In early winter, Dion Watson of Marlton found himself battling pneumonia, but that wasn't the only health challenge he faced. As he battled the illness, he noticed his feet starting to swell, which set off alarm bells. His brother wasted no time and rushed him to Virtua Mount Holly Hospital.
Unfortunately, things took a turn for the worse upon admission. Dion, a 47-year-old corrections officer, struggled to breathe, had slurred speech and experienced weakness on his left side. After undergoing tests, the diagnosis was clear: Dion had suffered a stroke.
To compound matters, a blood clot had formed in one of his heart's ventricles, blocking blood flow. With his energy waning, he was transferred to Virtua Health & Wellness Center –Camden for specialized neurological care. Given his cardiac complications, he was fitted with a cardiac LifeVest, a wearable defibrillator designed to regulate his heart rate.
Once his condition stabilized, the father of three was transferred to Kessler Institute for Rehabilitation – Marlton to regain his independence. Upon arrival, he had weakness on the entire left side of his body, impaired coordination and paralysis rendered him unable to move or walk on his own.
According to his therapists, Dion was motivated from the start. His goals were to “be able to walk and use my left side again” and return to the roles and activities he loves including being a father, brother and son, and going to the movies and restaurants. His physician-led team of rehabilitation nurses, physical, occupational and speech therapists, and other specialists, developed a treatment plan to help him meet those goals.

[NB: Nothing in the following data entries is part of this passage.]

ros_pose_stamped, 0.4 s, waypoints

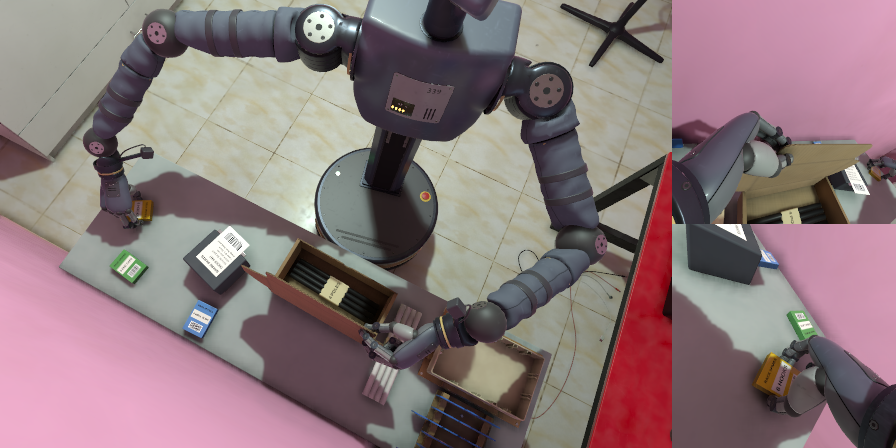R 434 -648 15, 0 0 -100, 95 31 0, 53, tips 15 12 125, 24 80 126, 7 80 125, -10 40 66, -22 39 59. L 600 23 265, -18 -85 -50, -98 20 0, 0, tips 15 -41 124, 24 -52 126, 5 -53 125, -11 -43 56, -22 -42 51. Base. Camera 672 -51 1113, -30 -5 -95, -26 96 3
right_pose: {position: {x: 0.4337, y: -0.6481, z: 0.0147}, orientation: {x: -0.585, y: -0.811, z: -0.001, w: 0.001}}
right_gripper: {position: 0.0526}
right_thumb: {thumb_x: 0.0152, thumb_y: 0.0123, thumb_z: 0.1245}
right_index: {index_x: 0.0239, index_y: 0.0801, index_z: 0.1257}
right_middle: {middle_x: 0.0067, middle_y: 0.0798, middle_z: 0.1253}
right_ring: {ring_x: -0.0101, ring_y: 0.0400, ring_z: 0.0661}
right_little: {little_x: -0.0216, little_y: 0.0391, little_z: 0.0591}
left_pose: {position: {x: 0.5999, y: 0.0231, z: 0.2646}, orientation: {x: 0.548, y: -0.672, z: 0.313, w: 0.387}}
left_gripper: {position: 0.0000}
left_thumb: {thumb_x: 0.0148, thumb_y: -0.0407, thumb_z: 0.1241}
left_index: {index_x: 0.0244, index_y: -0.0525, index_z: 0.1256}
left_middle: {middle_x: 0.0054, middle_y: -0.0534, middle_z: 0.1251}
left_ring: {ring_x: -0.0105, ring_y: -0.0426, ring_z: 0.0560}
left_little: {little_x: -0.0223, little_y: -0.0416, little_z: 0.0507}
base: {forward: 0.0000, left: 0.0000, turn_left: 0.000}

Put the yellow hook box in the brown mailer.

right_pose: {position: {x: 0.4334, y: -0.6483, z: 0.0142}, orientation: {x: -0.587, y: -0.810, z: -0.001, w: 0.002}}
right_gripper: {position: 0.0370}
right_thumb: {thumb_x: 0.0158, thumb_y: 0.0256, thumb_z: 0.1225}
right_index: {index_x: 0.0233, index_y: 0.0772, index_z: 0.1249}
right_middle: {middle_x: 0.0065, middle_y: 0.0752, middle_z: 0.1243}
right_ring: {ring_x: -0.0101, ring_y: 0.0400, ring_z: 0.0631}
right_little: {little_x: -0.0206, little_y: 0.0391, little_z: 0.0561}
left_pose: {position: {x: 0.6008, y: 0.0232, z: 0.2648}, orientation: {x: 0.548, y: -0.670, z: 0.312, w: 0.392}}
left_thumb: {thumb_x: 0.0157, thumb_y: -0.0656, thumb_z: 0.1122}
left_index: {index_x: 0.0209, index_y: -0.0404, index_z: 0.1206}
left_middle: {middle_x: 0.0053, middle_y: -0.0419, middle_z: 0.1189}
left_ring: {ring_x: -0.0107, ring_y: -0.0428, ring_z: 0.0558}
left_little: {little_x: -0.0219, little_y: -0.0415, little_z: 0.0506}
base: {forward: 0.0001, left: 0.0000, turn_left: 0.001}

The care team worked him through several different physical therapy exercises to improve his balance, strength and mobility including step-up and gait training exercises. He especially enjoyed walking during his therapies. Literally step-by-step, Dion made strides, progressing to the point where he could climb stairs with minimal assistance and stand with the support of a cane.
His occupational therapists introduced adaptive techniques to help him back to his daily activities such as getting dressed, bathing and feeding himself. In parallel, Dion worked closely with his speech therapist to improve his memory and cognition through various information retention games and exercises.
Dion's care team attributed his remarkable progress to his unwavering determination, dedication and collaboration with the Kessler care team. By the end of his rehabilitation journey, he had achieved the ability to walk, stand, climb stairs and perform all his daily activities under supervision. His memory had also shown significant improvement.
Deemed a “star patient,” Dion shared one piece of advice for others going through a similar situation: “Do everything they tell you to do…it’ll work out for you in the long run.”